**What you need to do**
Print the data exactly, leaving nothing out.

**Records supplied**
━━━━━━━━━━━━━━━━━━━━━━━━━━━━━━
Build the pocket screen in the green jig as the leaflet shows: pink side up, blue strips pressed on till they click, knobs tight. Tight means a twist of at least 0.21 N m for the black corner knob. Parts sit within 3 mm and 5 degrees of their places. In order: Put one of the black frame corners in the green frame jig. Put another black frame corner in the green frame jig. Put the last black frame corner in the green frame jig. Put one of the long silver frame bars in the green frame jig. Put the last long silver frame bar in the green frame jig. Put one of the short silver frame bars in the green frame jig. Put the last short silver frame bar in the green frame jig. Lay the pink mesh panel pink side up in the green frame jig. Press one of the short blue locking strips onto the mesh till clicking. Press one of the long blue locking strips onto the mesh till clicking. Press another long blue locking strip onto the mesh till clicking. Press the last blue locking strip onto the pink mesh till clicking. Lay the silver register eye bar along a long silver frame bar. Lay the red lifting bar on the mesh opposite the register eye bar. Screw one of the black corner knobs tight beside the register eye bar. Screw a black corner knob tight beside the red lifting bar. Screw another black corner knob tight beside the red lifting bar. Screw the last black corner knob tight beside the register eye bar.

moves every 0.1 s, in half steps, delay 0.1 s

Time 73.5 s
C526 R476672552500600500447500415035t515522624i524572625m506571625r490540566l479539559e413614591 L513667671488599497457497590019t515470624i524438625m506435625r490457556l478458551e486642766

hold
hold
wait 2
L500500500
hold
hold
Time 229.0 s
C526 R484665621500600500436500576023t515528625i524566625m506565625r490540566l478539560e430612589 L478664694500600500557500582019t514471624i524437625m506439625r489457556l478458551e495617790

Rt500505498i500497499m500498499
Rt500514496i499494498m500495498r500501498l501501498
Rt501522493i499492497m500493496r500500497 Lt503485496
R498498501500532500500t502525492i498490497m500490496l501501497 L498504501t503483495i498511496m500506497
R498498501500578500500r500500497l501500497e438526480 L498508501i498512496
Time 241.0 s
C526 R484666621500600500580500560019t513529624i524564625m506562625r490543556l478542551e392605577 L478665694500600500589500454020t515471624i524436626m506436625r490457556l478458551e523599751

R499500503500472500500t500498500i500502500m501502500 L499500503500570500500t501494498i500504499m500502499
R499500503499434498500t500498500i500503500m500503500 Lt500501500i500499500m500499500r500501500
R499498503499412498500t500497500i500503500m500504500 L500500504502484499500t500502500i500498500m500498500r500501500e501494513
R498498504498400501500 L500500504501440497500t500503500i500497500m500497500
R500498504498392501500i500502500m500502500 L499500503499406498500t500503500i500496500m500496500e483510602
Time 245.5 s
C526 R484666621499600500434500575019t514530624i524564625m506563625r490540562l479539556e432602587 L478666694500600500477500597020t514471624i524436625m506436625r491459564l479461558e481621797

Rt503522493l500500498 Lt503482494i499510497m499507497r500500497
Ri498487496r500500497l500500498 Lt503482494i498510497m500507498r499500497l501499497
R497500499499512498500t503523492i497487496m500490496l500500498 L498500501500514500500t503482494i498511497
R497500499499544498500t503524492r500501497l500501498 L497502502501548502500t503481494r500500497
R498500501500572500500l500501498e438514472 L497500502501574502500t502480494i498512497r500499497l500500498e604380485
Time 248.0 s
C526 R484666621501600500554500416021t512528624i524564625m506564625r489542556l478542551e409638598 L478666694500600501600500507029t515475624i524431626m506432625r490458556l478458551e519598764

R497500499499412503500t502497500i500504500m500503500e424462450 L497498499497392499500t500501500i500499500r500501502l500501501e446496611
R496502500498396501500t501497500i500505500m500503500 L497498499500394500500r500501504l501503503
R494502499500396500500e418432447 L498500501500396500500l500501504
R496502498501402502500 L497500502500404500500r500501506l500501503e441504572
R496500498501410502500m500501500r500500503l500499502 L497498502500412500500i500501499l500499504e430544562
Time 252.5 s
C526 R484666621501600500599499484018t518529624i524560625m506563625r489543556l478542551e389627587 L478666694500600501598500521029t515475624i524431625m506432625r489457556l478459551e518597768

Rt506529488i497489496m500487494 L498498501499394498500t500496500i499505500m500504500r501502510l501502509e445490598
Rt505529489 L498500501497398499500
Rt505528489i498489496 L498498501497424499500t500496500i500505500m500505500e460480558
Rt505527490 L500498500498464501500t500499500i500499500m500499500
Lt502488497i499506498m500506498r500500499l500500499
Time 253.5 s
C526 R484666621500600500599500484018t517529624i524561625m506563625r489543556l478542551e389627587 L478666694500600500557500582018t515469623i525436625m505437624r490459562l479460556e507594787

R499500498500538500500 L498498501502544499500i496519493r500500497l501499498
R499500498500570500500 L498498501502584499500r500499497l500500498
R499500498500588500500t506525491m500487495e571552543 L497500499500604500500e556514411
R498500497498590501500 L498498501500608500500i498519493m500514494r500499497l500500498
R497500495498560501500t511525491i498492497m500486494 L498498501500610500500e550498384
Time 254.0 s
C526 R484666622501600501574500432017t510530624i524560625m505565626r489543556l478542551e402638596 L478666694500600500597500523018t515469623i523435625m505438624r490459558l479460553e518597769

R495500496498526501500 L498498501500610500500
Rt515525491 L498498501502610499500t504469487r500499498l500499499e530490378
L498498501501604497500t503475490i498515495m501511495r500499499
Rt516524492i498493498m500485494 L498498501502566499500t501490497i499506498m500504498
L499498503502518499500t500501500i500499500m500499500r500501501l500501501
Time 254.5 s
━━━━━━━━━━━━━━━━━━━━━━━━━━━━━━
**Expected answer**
Build the pocket screen in the green jig as the leaflet shows: pink side up, blue strips pressed on till they click, knobs tight. Tight means a twist of at least 0.21 N m for the black corner knob. Parts sit within 3 mm and 5 degrees of their places. In order: Put one of the black frame corners in the green frame jig. Put another black frame corner in the green frame jig. Put the last black frame corner in the green frame jig. Put one of the long silver frame bars in the green frame jig. Put the last long silver frame bar in the green frame jig. Put one of the short silver frame bars in the green frame jig. Put the last short silver frame bar in the green frame jig. Lay the pink mesh panel pink side up in the green frame jig. Press one of the short blue locking strips onto the mesh till clicking. Press one of the long blue locking strips onto the mesh till clicking. Press another long blue locking strip onto the mesh till clicking. Press the last blue locking strip onto the pink mesh till clicking. Lay the silver register eye bar along a long silver frame bar. Lay the red lifting bar on the mesh opposite the register eye bar. Screw one of the black corner knobs tight beside the register eye bar. Screw a black corner knob tight beside the red lifting bar. Screw another black corner knob tight beside the red lifting bar. Screw the last black corner knob tight beside the register eye bar.

moves every 0.1 s, in half steps, delay 0.1 s

Time 73.5 s
C526 R476672552500600500447500415035t515522624i524572625m506571625r490540566l479539559e413614591 L513667671488599497457497590019t515470624i524438625m506435625r490457556l478458551e486642766

hold
hold
wait 2
L500500500
hold
hold
Time 229.0 s
C526 R484665621500600500436500576023t515528625i524566625m506565625r490540566l478539560e430612589 L478664694500600500557500582019t514471624i524437625m506439625r489457556l478458551e495617790

Rt500505498i500497499m500498499
Rt500514496i499494498m500495498r500501498l501501498
Rt501522493i499492497m500493496r500500497 Lt503485496
R498498501500532500500t502525492i498490497m500490496l501501497 L498504501t503483495i498511496m500506497
R498498501500578500500r500500497l501500497e438526480 L498508501i498512496
Time 241.0 s
C526 R484666621500600500580500560019t513529624i524564625m506562625r490543556l478542551e392605577 L478665694500600500589500454020t515471624i524436626m506436625r490457556l478458551e523599751

R499500503500472500500t500498500i500502500m501502500 L499500503500570500500t501494498i500504499m500502499
R499500503499434498500t500498500i500503500m500503500 Lt500501500i500499500m500499500r500501500
R499498503499412498500t500497500i500503500m500504500 L500500504502484499500t500502500i500498500m500498500r500501500e501494513
R498498504498400501500 L500500504501440497500t500503500i500497500m500497500
R500498504498392501500i500502500m500502500 L499500503499406498500t500503500i500496500m500496500e483510602
Time 245.5 s
C526 R484666621499600500434500575019t514530624i524564625m506563625r490540562l479539556e432602587 L478666694500600500477500597020t514471624i524436625m506436625r491459564l479461558e481621797

Rt503522493l500500498 Lt503482494i499510497m499507497r500500497
Ri498487496r500500497l500500498 Lt503482494i498510497m500507498r499500497l501499497
R497500499499512498500t503523492i497487496m500490496l500500498 L498500501500514500500t503482494i498511497
R497500499499544498500t503524492r500501497l500501498 L497502502501548502500t503481494r500500497
R498500501500572500500l500501498e438514472 L497500502501574502500t502480494i498512497r500499497l500500498e604380485
Time 248.0 s
C526 R484666621501600500554500416021t512528624i524564625m506564625r489542556l478542551e409638598 L478666694500600501600500507029t515475624i524431626m506432625r490458556l478458551e519598764

R497500499499412503500t502497500i500504500m500503500e424462450 L497498499497392499500t500501500i500499500r500501502l500501501e446496611
R496502500498396501500t501497500i500505500m500503500 L497498499500394500500r500501504l501503503
R494502499500396500500e418432447 L498500501500396500500l500501504
R496502498501402502500 L497500502500404500500r500501506l500501503e441504572
R496500498501410502500m500501500r500500503l500499502 L497498502500412500500i500501499l500499504e430544562
Time 252.5 s
C526 R484666621501600500599499484018t518529624i524560625m506563625r489543556l478542551e389627587 L478666694500600501598500521029t515475624i524431625m506432625r489457556l478459551e518597768

Rt506529488i497489496m500487494 L498498501499394498500t500496500i499505500m500504500r501502510l501502509e445490598
Rt505529489 L498500501497398499500
Rt505528489i498489496 L498498501497424499500t500496500i500505500m500505500e460480558
Rt505527490 L500498500498464501500t500499500i500499500m500499500
Lt502488497i499506498m500506498r500500499l500500499
Time 253.5 s
C526 R484666621500600500599500484018t517529624i524561625m506563625r489543556l478542551e389627587 L478666694500600500557500582018t515469623i525436625m505437624r490459562l479460556e507594787

R499500498500538500500 L498498501502544499500i496519493r500500497l501499498
R499500498500570500500 L498498501502584499500r500499497l500500498
R499500498500588500500t506525491m500487495e571552543 L497500499500604500500e556514411
R498500497498590501500 L498498501500608500500i498519493m500514494r500499497l500500498
R497500495498560501500t511525491i498492497m500486494 L498498501500610500500e550498384
Time 254.0 s
C526 R484666622501600501574500432017t510530624i524560625m505565626r489543556l478542551e402638596 L478666694500600500597500523018t515469623i523435625m505438624r490459558l479460553e518597769

R495500496498526501500 L498498501500610500500
Rt515525491 L498498501502610499500t504469487r500499498l500499499e530490378
L498498501501604497500t503475490i498515495m501511495r500499499
Rt516524492i498493498m500485494 L498498501502566499500t501490497i499506498m500504498
L499498503502518499500t500501500i500499500m500499500r500501501l500501501
Time 254.5 s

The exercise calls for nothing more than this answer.